5. No levels on recorder. Tried everything. Then finally tried switching the XLR cable, and that solved the issue.
6. No levels on recorder. Tried everything. Then tried switching the XLR cable, and found I couldn't: there's a lock on the XLR connection that had somehow jammed, leaving the cable neither fully in nor fully out. Got my technically-minded friend to take the recorder apart to fix.
And more prosaic things that have gone wrong:
-- Battery died 5 hours into reception. I'd neglected to keep checking it. Ever since, I tend to carry big external batteries to make sure they stay on.
-- Big external battery has a fuse that somehow trips off. Recorder goes off after 5 hours anyway.
-- Second shooter plugged in shotgun and 48V, not realising how quickly this drains the recorder. It was dead in 15.
-- Left on standby mode instead of record.
-- Forgot to turn power on.
-- Forgot to press record.
-- Yamaha C24 stopping recording after 2 minutes for no explicable reason. After reformatting the card, everything works properly.
-- SD card apparently corrupted; recorder refuses to write to it.
-- I forget to load an SD card in the first place.
-- Forgot to change microphone "input power" to "on" on recorder, and didn't do a sound check before putting it on groom.
-- I forget to bring an XLR cable.
-- Attached microphone to wrong lectern (as a rule, I now whack one on every lectern in sight).
-- Forgot to turn Rode VMP on after putting on camera (now, we tend to leave these things on the entire day -- no chance of running out of battery, but high chance of forgetting to turn back on).

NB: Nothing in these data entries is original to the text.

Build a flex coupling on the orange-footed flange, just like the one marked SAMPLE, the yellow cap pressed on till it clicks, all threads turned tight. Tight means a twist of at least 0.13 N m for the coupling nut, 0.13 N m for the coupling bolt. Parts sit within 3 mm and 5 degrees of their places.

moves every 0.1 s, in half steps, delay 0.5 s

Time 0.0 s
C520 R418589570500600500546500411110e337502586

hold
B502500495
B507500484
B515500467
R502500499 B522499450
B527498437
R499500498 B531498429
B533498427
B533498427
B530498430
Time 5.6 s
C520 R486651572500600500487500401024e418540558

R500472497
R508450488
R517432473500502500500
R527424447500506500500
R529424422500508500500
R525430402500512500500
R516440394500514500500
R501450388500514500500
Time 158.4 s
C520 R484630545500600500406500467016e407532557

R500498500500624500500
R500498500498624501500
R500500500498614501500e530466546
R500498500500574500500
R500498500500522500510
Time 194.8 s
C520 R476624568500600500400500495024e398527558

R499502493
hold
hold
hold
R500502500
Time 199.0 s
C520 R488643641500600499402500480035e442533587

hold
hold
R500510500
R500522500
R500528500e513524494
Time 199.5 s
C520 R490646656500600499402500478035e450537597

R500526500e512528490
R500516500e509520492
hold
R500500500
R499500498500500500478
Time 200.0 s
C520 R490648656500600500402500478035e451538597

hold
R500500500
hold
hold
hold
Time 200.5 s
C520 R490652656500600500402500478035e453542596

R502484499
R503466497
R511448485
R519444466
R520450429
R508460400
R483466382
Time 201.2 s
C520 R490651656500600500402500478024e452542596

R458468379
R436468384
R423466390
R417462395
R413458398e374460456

-- Rode VMP discovered to be turned off. Reason: there's three settings, off, on and low cut. But you can also slide the switch in between those settings, in which case the microphone just goes off.
-- Rode VMP apparently won't turn on, despite fresh batteries. We keep jiggling it, and eventually it works. Suspected reason: we use gaffer tape on the top of our 9V so they don't accidentally connect and explode in the bag, but perhaps gaffer tape remnants had transferred to the microphone and prevented a connection.
Not sure what the exact point is of making this list. I suppose it's partly because one of these issues (mic/line level on recorder) happened to me on Sunday. But also because I met up with a couple last night who asked why they shouldn't get a $500 film student from Gumtree rather than a professional videographer. I did say that a lot of things can go wrong at weddings, and experience does make a difference, but I think that maybe they'd be horrified if they knew just how many things can go wrong -- most of the issues above I think I could only have learned from experience.